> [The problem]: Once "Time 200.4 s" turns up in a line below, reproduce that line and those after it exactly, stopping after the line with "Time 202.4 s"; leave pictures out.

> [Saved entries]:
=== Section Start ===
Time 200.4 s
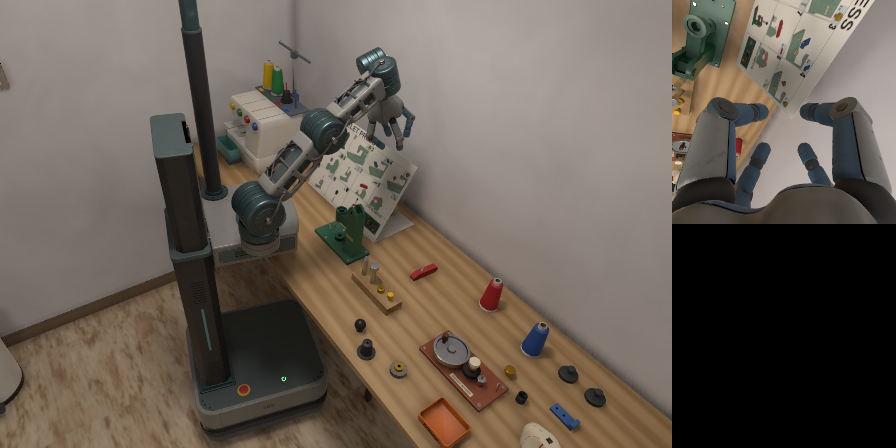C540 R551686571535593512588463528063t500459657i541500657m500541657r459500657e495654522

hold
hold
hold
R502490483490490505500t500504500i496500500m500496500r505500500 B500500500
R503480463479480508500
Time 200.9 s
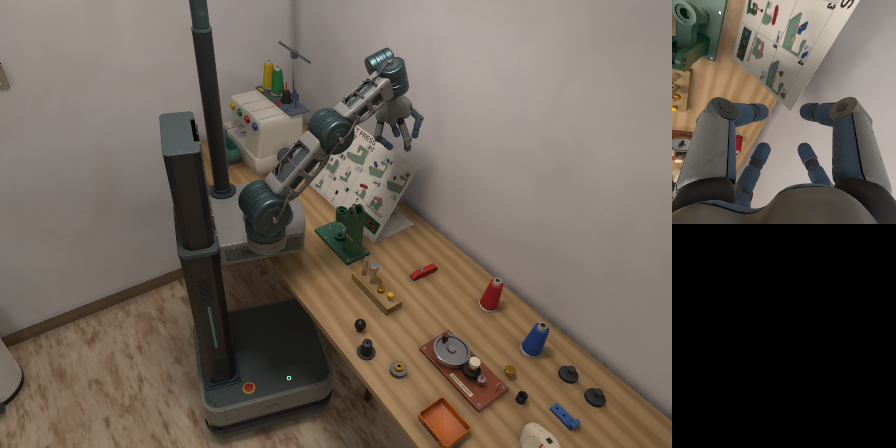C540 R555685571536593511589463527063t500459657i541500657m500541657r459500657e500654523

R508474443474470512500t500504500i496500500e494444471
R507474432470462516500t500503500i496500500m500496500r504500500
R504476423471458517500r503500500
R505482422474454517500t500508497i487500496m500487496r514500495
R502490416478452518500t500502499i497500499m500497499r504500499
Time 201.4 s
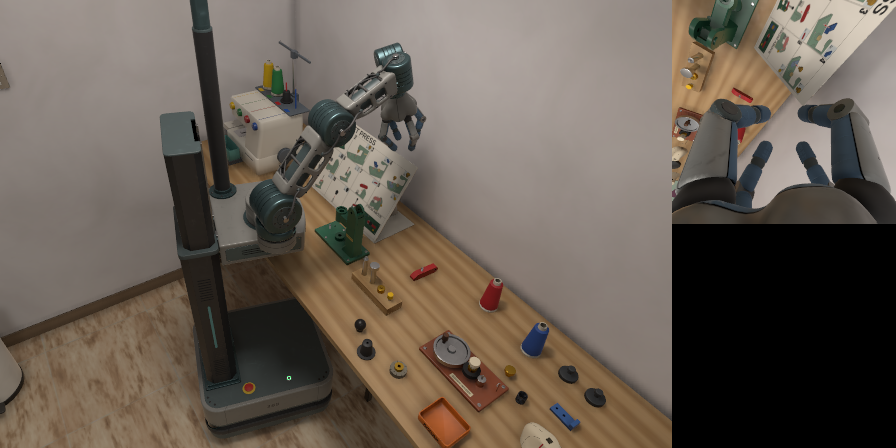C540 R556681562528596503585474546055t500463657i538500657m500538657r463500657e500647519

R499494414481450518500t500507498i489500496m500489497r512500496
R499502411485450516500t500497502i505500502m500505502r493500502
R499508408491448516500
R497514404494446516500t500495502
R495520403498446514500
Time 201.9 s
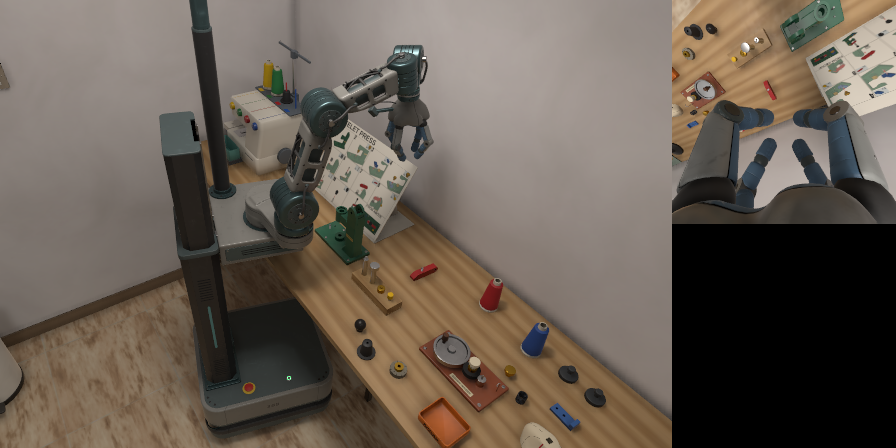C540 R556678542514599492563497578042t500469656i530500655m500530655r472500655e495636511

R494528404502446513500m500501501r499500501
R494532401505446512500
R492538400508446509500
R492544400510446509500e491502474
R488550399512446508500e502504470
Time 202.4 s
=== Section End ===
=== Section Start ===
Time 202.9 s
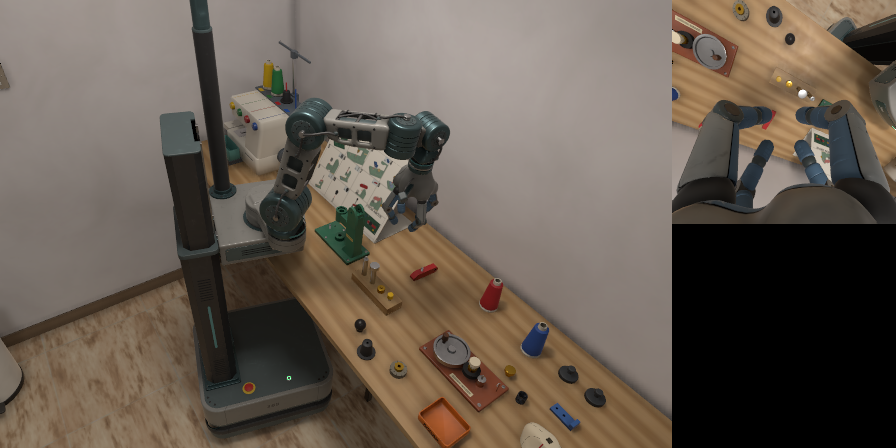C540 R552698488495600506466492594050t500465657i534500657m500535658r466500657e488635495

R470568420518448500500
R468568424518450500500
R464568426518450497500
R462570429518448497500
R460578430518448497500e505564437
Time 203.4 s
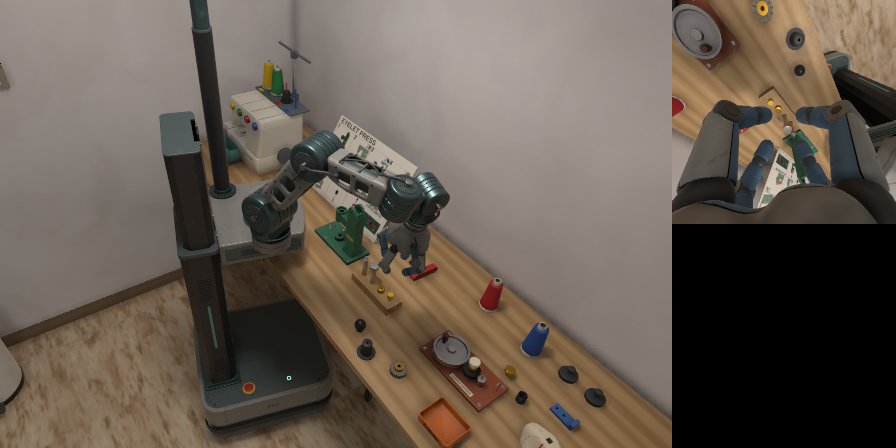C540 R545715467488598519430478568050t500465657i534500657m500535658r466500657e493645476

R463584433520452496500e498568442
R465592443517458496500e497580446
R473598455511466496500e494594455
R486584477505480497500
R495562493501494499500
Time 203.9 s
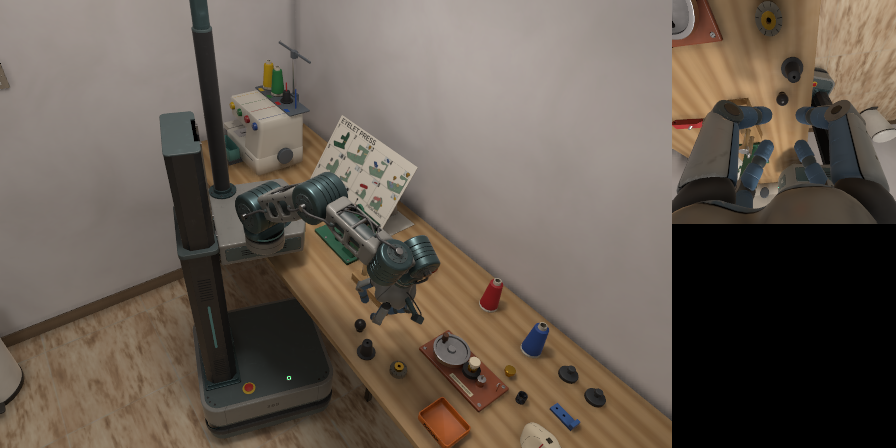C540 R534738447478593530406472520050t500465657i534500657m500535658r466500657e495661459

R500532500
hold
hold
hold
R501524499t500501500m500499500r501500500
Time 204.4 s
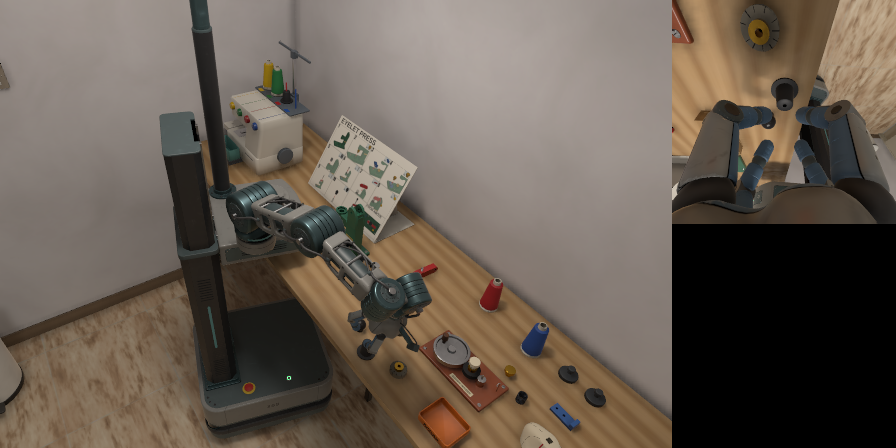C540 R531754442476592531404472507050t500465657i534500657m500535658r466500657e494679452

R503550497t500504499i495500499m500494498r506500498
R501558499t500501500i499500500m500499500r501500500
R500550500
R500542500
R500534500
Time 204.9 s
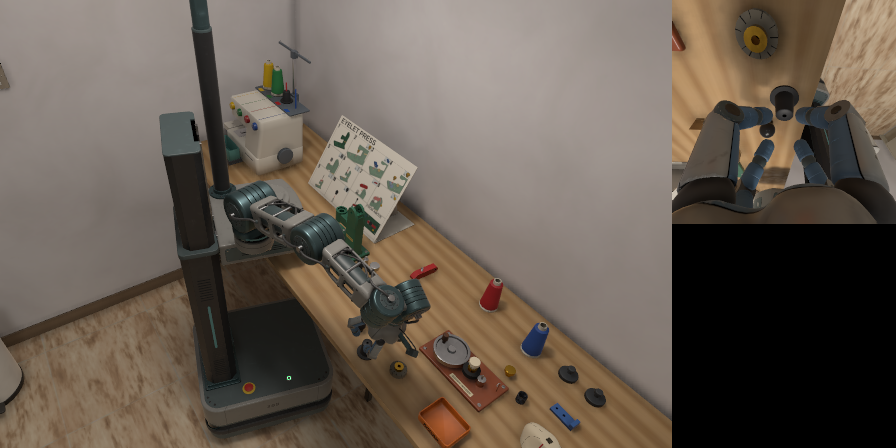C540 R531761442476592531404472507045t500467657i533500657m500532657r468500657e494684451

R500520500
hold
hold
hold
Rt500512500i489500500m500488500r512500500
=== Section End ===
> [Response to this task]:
Time 200.4 s
C540 R551686571535593512588463528063t500459657i541500657m500541657r459500657e495654522

hold
hold
hold
R502490483490490505500t500504500i496500500m500496500r505500500 B500500500
R503480463479480508500
Time 200.9 s
C540 R555685571536593511589463527063t500459657i541500657m500541657r459500657e500654523

R508474443474470512500t500504500i496500500e494444471
R507474432470462516500t500503500i496500500m500496500r504500500
R504476423471458517500r503500500
R505482422474454517500t500508497i487500496m500487496r514500495
R502490416478452518500t500502499i497500499m500497499r504500499
Time 201.4 s
C540 R556681562528596503585474546055t500463657i538500657m500538657r463500657e500647519

R499494414481450518500t500507498i489500496m500489497r512500496
R499502411485450516500t500497502i505500502m500505502r493500502
R499508408491448516500
R497514404494446516500t500495502
R495520403498446514500
Time 201.9 s
C540 R556678542514599492563497578042t500469656i530500655m500530655r472500655e495636511

R494528404502446513500m500501501r499500501
R494532401505446512500
R492538400508446509500
R492544400510446509500e491502474
R488550399512446508500e502504470
Time 202.4 s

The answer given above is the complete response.